Apesar disso, o órgão projeta uma recuperação a partir do terceiro trimestre, com alta de 1,17% em relação aos três meses imediatamente anteriores. No quarto trimestre, a expectativa é de avanço de 2,03% no mesmo tipo de comparação.

“Destaca-se que a profundidade e duração da crise ainda são difíceis de se estimar, pois trata-se de um evento inédito na história econômica mundial”, ressalta a SPE. No entanto, a secretaria tem ressaltado que o choque deve ser transitório.

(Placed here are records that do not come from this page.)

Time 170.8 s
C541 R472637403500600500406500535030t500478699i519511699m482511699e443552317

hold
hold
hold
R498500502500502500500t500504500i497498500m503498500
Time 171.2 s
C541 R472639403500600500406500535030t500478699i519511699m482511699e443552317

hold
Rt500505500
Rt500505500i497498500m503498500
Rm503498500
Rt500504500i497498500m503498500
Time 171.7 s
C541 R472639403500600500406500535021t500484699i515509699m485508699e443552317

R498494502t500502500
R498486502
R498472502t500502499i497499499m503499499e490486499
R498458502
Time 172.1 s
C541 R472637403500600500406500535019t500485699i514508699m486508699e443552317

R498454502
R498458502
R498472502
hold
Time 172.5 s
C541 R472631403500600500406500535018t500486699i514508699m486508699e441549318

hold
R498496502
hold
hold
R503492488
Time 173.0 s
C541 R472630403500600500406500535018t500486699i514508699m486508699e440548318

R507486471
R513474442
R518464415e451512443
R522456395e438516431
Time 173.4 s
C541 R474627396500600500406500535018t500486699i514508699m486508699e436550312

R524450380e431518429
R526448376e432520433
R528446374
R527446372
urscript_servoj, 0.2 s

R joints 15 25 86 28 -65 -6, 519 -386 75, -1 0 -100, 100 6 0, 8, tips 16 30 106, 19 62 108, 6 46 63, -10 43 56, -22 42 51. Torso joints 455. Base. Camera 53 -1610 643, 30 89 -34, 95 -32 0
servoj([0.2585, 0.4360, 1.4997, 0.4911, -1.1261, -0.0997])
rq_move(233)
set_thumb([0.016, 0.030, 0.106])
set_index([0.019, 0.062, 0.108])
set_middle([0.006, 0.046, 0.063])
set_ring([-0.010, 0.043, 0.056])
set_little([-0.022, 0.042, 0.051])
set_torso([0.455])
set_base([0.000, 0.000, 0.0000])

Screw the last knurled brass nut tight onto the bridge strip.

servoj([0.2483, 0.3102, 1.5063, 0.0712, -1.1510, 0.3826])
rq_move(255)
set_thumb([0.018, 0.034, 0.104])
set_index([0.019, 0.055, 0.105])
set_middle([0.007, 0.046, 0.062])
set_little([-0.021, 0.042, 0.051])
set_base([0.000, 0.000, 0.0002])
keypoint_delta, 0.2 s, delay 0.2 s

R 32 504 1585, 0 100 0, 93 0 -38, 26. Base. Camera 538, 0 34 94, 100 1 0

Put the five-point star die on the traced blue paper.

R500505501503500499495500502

“Mantemos avaliação de que os choques pelos quais a economia brasileira está passando são em sua maioria transitórios, o que permitirá uma retomada a partir do segundo semestre deste ano.” Para o ano de 2020 fechado, o governo derrubou a projeção de crescimento de 2,1% para 0,02%.

Na comparação do trimestre contra igual período de 2019, o período de janeiro a março deve ter uma alta mais tímida que o esperado inicialmente, com avanço de 1,5%. Já no segundo trimestre, a SPE espera uma contração de 1,4%. Se concretizado, será o pior resultado desde o último trimestre de 2016, quando o tombo foi de 2,2% em relação a igual período de 2015.

No terceiro trimestre de 2020, ainda haverá retração de 0,8% em relação a igual período de 2019. Mas, nos últimos três meses do ano, a expectativa é de que haja alta de 0,9%, segundo a SPE.